Tout cela est bien joli dans un dessin animé et même plutôt vrai. Mais dans la réalité, quand on a affaire à ce genre de disque, il est difficile de ne pas tomber dans la simple critique négative. Après sept années de silence, que reste-t-il du groupe de Damon Albarn et Jamie Hewlett ? Une énorme campagne de promotion autour de ce disque qui donne l’impression, comme souvent dans ce cas, que la montagne accouche d’une souris. Et puis cette impression, toujours absolument désagréable, que les musiciens se soucient ou maîtrisent plus les à-cotés et la publicité que la musique.

Pour quoi en définitif ? Un disque bordélique qui, à force de vouloir jouer au plus malin (mélodiquement, rythmiquement, en alignant les invités (Vince Staples, Peven Everett, Popcaan, De La Soul, Carly Simon, Kilo Kish, Jehnny Beth (Camille Berthomier de Savages), Danny Brown, Grace Jones, Anthony Hamilton, Jean-Michel Jarre, Benjamin Clementine…) finit par perdre toute cohérence, tourne sérieusement en rond (mine de rien, il n’y a rien d’innovant et Albarn recycle toujours, irrémédiablement, les mêmes recettes, les mêmes effets) fatigue et lasse rapidement.
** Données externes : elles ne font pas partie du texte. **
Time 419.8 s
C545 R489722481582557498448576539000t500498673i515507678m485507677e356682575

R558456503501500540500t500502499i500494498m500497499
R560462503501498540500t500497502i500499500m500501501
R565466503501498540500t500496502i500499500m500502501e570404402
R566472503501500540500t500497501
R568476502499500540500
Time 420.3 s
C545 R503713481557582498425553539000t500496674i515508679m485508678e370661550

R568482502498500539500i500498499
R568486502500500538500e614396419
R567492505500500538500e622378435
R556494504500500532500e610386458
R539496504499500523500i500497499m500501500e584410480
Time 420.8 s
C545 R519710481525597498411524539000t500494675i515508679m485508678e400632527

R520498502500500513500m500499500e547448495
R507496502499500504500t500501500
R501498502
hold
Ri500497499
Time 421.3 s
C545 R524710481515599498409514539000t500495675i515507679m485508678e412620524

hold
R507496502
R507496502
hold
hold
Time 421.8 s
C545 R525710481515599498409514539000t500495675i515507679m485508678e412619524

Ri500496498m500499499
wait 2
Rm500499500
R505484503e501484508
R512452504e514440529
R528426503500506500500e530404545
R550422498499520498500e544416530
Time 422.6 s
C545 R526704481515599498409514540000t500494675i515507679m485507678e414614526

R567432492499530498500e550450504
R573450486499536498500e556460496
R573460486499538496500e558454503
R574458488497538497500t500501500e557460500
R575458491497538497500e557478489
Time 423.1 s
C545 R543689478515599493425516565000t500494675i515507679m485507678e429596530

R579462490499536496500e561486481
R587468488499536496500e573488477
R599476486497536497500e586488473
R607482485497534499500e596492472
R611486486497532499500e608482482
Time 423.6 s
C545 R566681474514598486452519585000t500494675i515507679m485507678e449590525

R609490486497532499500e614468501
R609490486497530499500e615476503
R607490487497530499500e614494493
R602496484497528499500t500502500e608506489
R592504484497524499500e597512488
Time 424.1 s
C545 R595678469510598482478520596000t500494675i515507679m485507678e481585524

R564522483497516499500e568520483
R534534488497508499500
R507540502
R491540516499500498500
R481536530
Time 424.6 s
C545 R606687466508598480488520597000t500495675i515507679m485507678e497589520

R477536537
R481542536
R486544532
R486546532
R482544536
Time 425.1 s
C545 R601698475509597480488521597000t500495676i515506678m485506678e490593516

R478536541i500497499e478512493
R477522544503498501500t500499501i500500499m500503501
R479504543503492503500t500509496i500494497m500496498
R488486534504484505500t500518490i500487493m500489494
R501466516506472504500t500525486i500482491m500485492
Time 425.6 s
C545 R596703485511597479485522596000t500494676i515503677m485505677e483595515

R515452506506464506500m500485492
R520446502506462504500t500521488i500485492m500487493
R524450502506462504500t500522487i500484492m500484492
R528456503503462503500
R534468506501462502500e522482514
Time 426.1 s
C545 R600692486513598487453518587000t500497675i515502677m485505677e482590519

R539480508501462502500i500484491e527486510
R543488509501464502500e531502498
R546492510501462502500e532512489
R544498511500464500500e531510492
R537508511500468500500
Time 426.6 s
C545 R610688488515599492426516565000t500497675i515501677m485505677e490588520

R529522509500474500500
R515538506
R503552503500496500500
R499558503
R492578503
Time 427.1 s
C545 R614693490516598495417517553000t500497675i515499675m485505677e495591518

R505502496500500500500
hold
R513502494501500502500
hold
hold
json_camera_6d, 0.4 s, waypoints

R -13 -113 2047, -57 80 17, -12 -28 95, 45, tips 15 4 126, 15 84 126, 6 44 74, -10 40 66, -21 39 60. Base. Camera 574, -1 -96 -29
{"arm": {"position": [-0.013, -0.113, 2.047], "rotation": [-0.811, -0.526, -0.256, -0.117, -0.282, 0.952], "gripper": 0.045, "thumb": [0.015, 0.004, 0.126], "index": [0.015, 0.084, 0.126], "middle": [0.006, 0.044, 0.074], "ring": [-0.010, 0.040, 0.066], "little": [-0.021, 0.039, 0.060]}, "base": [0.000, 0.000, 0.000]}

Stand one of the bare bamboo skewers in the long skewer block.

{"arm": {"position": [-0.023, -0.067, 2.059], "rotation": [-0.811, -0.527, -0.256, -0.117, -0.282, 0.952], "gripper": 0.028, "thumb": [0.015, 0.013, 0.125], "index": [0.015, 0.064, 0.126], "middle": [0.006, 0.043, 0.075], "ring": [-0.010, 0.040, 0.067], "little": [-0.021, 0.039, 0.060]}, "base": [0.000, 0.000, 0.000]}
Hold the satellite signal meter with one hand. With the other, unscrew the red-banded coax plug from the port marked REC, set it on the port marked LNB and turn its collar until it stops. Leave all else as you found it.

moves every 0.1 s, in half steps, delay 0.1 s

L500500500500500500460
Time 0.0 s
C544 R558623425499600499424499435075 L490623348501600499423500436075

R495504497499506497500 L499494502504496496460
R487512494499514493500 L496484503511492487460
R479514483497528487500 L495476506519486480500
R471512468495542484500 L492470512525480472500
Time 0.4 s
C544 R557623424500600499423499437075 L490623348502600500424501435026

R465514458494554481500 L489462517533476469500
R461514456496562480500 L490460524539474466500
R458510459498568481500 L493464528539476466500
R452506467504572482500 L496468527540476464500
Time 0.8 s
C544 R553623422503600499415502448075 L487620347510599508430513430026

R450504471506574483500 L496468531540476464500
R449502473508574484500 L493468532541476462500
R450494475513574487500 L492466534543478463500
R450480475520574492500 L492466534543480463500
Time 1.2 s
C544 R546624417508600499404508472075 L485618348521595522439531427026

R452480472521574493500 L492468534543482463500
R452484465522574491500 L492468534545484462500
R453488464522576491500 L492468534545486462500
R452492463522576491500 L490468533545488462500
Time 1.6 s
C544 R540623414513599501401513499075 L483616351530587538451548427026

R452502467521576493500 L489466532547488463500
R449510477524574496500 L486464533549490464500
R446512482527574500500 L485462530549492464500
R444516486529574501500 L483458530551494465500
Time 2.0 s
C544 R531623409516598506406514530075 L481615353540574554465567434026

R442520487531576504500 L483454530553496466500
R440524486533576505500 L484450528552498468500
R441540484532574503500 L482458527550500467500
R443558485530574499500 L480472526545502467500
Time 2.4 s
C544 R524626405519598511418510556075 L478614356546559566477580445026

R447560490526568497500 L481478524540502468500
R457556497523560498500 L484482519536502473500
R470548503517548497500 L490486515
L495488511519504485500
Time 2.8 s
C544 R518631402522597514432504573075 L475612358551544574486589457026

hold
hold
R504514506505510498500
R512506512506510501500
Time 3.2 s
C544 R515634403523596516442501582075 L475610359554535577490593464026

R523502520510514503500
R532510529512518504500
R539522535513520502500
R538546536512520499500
Dire que ce disque est inégal impliquerait qu’il y ait de vrais bons titres au milieu de ce marasme, or ce n’est même pas le cas. Peut-être sauverons-nous "Charger" (avec Grace Jones), "Let Me Out" (avec Mavis Staples & Pusha T) ou "We Got The Power" et encore ces titres n’ont absolument rien d’exceptionnel… Cela ne groove pas pour un sou, c’est souvent très laid musicalement ou dans la production.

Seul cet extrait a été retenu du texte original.